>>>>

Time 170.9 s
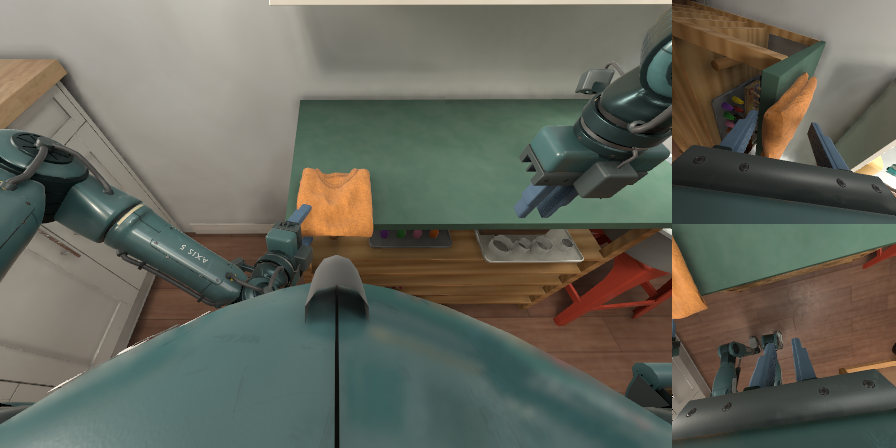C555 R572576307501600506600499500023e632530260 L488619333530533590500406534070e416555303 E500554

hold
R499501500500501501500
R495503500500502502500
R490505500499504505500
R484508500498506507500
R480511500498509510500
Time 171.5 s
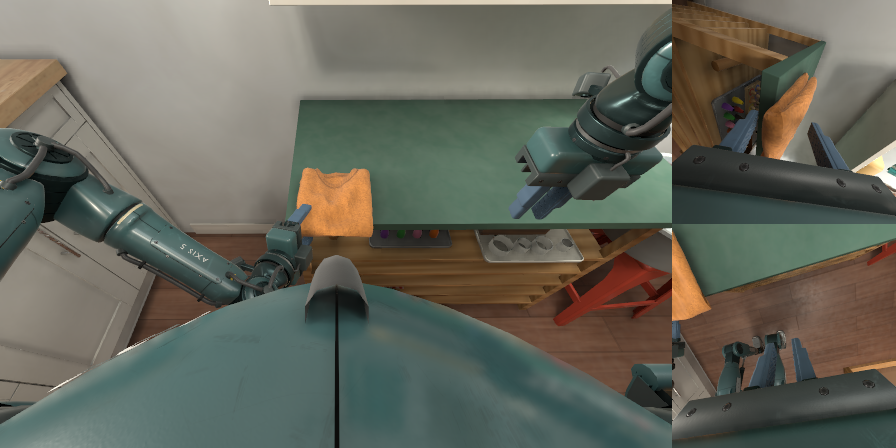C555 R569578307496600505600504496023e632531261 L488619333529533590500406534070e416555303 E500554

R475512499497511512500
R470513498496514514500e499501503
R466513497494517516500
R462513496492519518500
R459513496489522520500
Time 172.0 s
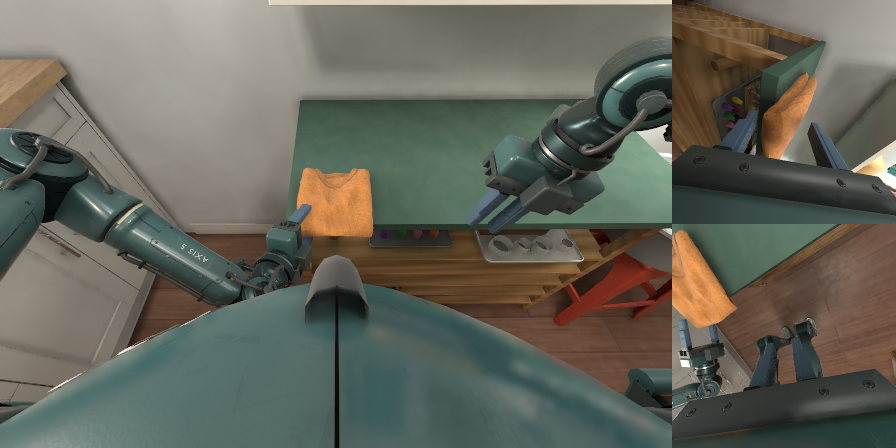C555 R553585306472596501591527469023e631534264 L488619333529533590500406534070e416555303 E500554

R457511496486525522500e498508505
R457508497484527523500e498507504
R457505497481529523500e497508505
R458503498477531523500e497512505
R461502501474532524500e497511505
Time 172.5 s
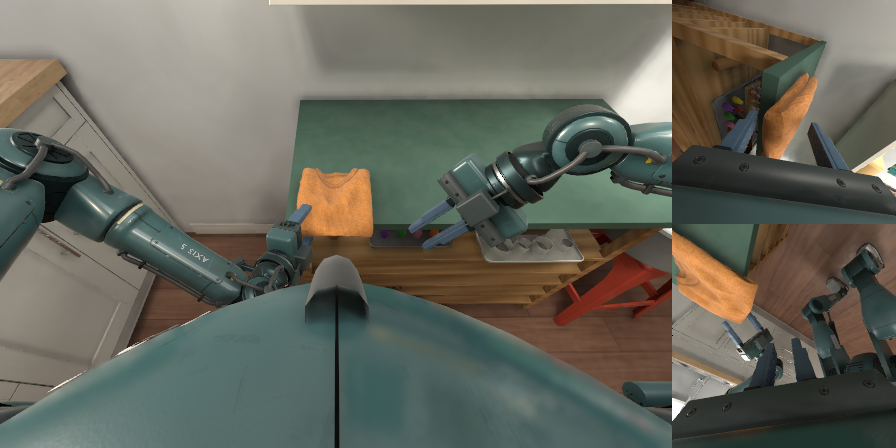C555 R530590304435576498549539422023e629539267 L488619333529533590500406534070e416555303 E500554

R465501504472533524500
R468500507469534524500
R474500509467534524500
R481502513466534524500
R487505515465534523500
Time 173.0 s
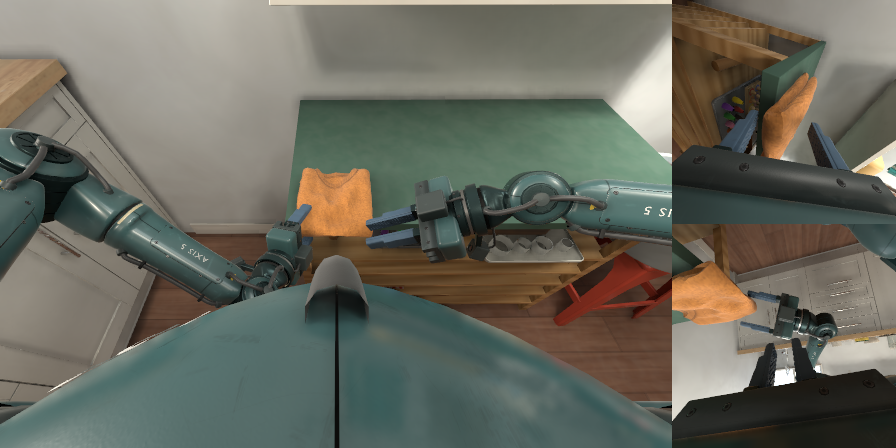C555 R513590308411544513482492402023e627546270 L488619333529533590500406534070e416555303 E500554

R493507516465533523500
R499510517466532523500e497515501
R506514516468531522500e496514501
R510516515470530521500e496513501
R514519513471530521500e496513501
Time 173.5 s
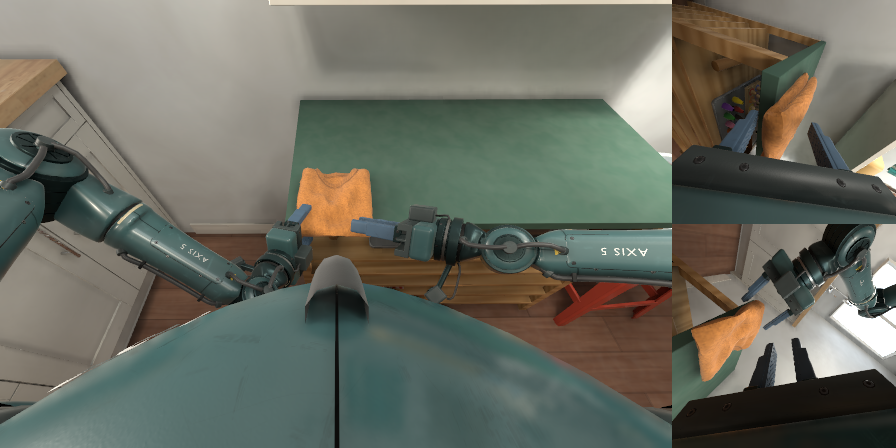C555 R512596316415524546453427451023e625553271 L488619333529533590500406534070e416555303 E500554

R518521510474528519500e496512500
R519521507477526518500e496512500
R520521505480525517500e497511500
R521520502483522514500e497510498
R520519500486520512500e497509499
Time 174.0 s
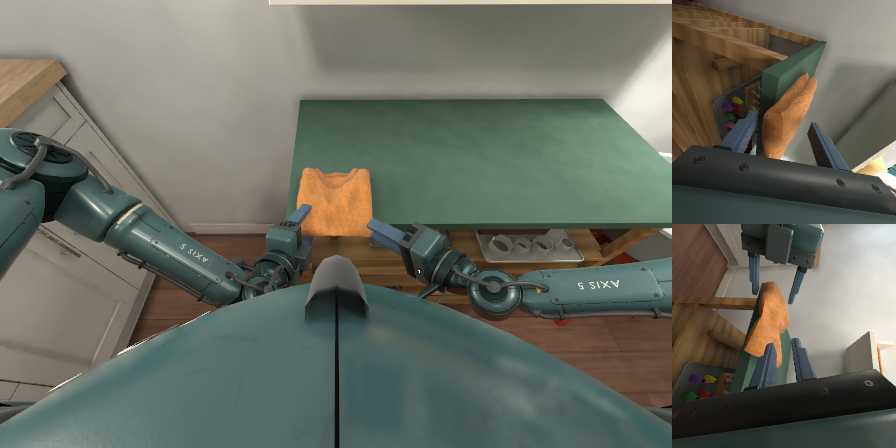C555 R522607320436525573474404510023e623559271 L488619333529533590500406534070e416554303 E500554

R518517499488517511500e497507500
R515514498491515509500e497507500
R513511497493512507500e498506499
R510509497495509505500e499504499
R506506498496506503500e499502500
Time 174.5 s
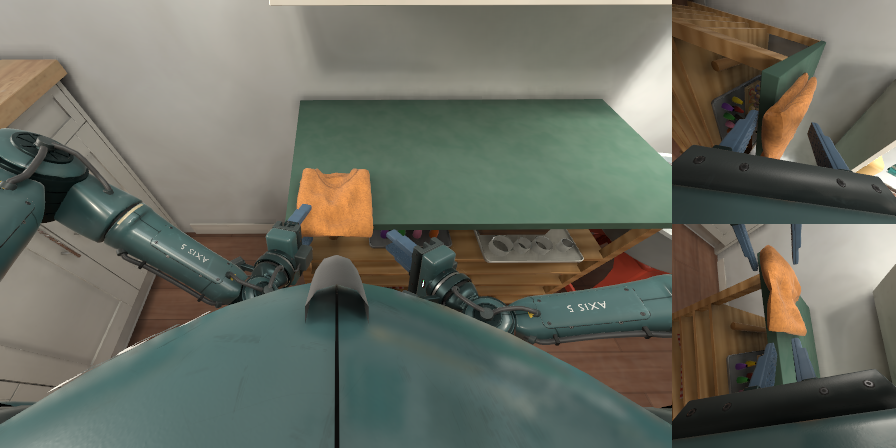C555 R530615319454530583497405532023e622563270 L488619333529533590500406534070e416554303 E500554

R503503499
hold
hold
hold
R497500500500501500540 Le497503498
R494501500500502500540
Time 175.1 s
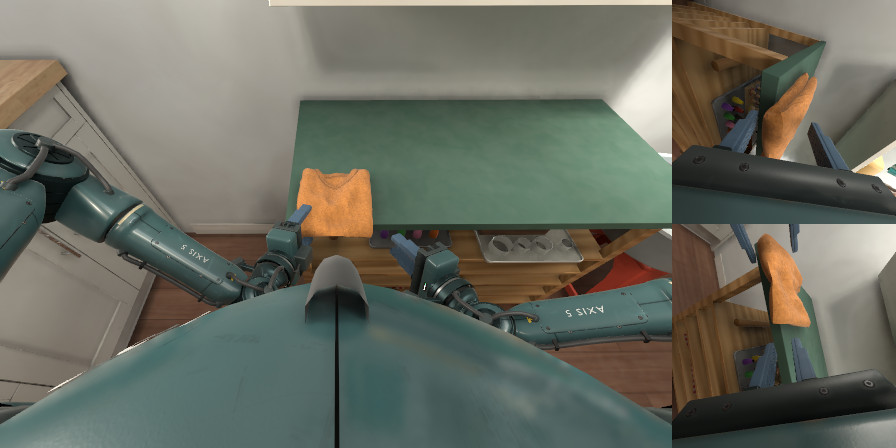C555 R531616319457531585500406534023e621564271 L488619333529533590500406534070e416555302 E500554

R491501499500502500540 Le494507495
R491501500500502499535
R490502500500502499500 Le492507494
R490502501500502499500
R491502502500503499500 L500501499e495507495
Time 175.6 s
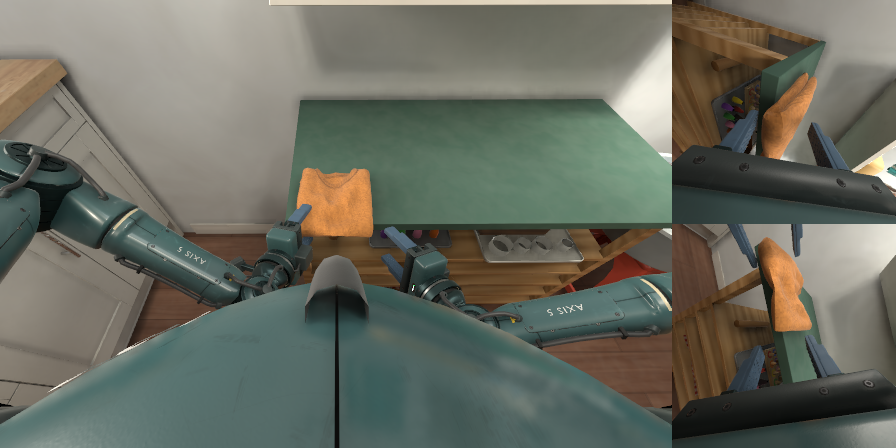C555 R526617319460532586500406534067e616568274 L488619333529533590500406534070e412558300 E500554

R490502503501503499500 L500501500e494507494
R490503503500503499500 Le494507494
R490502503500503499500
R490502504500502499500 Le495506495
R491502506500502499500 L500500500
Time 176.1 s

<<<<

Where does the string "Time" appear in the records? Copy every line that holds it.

Time 170.9 s
Time 171.5 s
Time 172.0 s
Time 172.5 s
Time 173.0 s
Time 173.5 s
Time 174.0 s
Time 174.5 s
Time 175.1 s
Time 175.6 s
Time 176.1 s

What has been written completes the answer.